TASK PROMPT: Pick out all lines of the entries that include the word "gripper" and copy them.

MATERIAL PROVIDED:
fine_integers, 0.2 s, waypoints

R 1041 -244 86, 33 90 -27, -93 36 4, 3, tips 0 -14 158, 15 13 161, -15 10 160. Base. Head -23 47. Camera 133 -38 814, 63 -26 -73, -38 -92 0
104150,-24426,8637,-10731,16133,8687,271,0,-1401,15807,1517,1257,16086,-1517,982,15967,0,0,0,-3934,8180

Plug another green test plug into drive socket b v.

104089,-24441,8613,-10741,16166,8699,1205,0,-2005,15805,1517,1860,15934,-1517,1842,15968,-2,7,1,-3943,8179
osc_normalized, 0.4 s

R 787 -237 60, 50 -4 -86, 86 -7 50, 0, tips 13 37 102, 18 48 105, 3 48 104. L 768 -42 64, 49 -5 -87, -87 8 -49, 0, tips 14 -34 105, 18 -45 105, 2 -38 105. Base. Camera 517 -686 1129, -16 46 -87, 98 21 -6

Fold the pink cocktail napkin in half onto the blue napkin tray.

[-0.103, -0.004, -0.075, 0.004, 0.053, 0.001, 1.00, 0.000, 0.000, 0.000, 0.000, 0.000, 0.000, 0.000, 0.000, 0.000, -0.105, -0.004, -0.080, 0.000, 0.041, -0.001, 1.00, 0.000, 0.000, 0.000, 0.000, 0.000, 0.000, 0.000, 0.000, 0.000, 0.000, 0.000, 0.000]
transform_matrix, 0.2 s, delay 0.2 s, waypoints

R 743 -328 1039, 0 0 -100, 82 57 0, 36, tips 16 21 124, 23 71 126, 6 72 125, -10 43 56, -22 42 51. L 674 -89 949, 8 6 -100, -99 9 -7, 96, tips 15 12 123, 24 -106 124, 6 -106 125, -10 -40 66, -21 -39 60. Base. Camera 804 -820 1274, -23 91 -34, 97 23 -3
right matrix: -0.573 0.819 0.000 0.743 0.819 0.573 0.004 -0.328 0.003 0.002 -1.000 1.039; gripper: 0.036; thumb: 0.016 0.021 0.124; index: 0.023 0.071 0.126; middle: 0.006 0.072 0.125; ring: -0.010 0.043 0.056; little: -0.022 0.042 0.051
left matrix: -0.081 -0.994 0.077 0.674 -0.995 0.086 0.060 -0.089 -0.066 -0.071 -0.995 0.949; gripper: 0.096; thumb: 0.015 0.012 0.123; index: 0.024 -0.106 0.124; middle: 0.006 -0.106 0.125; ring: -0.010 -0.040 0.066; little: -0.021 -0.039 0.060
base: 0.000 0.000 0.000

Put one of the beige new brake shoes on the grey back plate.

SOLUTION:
right matrix: -0.573 0.819 0.000 0.743 0.819 0.573 0.004 -0.328 0.003 0.002 -1.000 1.039; gripper: 0.036; thumb: 0.016 0.021 0.124; index: 0.023 0.071 0.126; middle: 0.006 0.072 0.125; ring: -0.010 0.043 0.056; little: -0.022 0.042 0.051
left matrix: -0.081 -0.994 0.077 0.674 -0.995 0.086 0.060 -0.089 -0.066 -0.071 -0.995 0.949; gripper: 0.096; thumb: 0.015 0.012 0.123; index: 0.024 -0.106 0.124; middle: 0.006 -0.106 0.125; ring: -0.010 -0.040 0.066; little: -0.021 -0.039 0.060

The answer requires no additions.